Estimating seasonal onsets and peaks of bronchiolitis with spatially and temporally uncertain data.
Sierra Pugh, Matthew J Heaton, Brian Hartman, Candace Berrett, Chantel Sloan, Amber M Evans, Tebeb Gebretsadik, Pingsheng Wu, Tina V Hartert, Rees L Lee
Author Information
Sierra Pugh: Department of Statistics, Brigham Young University, Provo, Utah. ORCID
Matthew J Heaton: Department of Statistics, Brigham Young University, Provo, Utah. ORCID
Brian Hartman: Department of Statistics, Brigham Young University, Provo, Utah.
Candace Berrett: Department of Statistics, Brigham Young University, Provo, Utah.

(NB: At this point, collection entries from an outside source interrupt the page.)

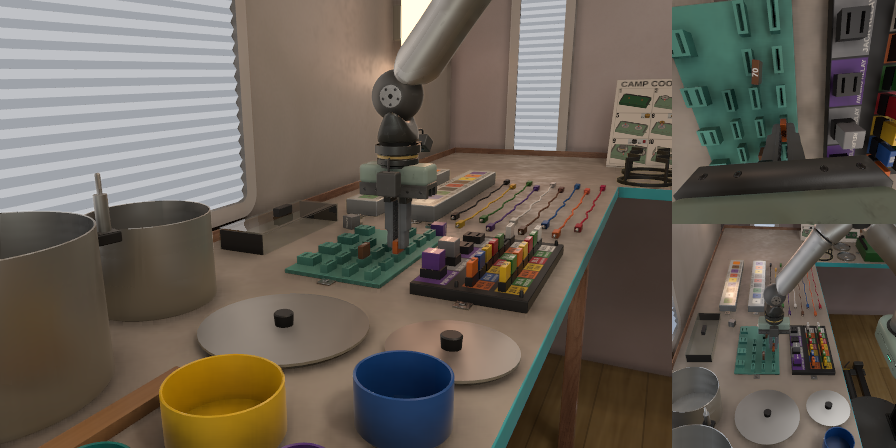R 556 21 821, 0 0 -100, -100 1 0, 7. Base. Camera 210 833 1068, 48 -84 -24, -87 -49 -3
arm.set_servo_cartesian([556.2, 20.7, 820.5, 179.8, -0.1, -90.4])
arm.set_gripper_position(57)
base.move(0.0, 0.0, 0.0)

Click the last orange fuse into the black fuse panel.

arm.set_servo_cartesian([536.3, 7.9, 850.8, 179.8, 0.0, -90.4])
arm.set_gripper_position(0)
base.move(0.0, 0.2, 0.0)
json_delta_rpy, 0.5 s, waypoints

Chantel Sloan: Department of Health Science, Brigham Young University, Provo, Utah.
Amber M Evans: Health ResearchTx LLC, Trevose, Pennsylvania.

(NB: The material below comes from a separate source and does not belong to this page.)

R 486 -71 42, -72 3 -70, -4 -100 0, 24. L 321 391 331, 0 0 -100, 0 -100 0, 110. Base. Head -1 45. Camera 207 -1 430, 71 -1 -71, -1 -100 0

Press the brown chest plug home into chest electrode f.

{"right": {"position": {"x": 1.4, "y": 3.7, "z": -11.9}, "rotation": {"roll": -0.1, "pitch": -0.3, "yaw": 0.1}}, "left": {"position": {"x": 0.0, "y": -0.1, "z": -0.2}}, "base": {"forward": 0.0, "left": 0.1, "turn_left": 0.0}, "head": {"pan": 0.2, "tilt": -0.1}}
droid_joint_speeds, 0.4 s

Tebeb Gebretsadik: Department of Biostatistics, Vanderbilt University Medical Center, Nashville, Tennessee.
Pingsheng Wu: Department of Biostatistics, Vanderbilt University Medical Center, Nashville, Tennessee.
Tina V Hartert: Department of Medicine, Vanderbilt University Medical Center, Nashville, Tennessee.
Rees L Lee: Naval Medical Research Unit Dayton, Wright-Patterson Air Force Base, Dayton, Ohio.
RSV bronchiolitis (an acute lower respiratory tract viral infection in infants) is the most common cause of infant hospitalizations in the United States (US). The only preventive intervention currently available is monthly injections of immunoprophylaxis. However, this treatment is expensive and needs to be administered simultaneously with seasonal bronchiolitis cycles in order to be effective. To increase our understanding of bronchiolitis timing, this research focuses on identifying seasonal bronchiolitis cycles (start times, peaks, and declinations) throughout the continental US using data on infant bronchiolitis cases from the US Military Health System Data Repository. Because this data involved highly personal information, the bronchiolitis dates in the dataset were "jittered" in the sense that the recorded dates were randomized within a time window of the true date. Hence, we develop a statistical change point model that estimates spatially varying seasonal bronchiolitis cycles while accounting for the purposefully introduced jittering in the data. Additionally, by including temperature and humidity data as regressors, we identify a relationship between bronchiolitis seasonality and climate. We found that, in general, bronchiolitis seasons begin earlier and are longer in the southeastern states compared to the western states with peak times lasting approximately 1 month nationwide.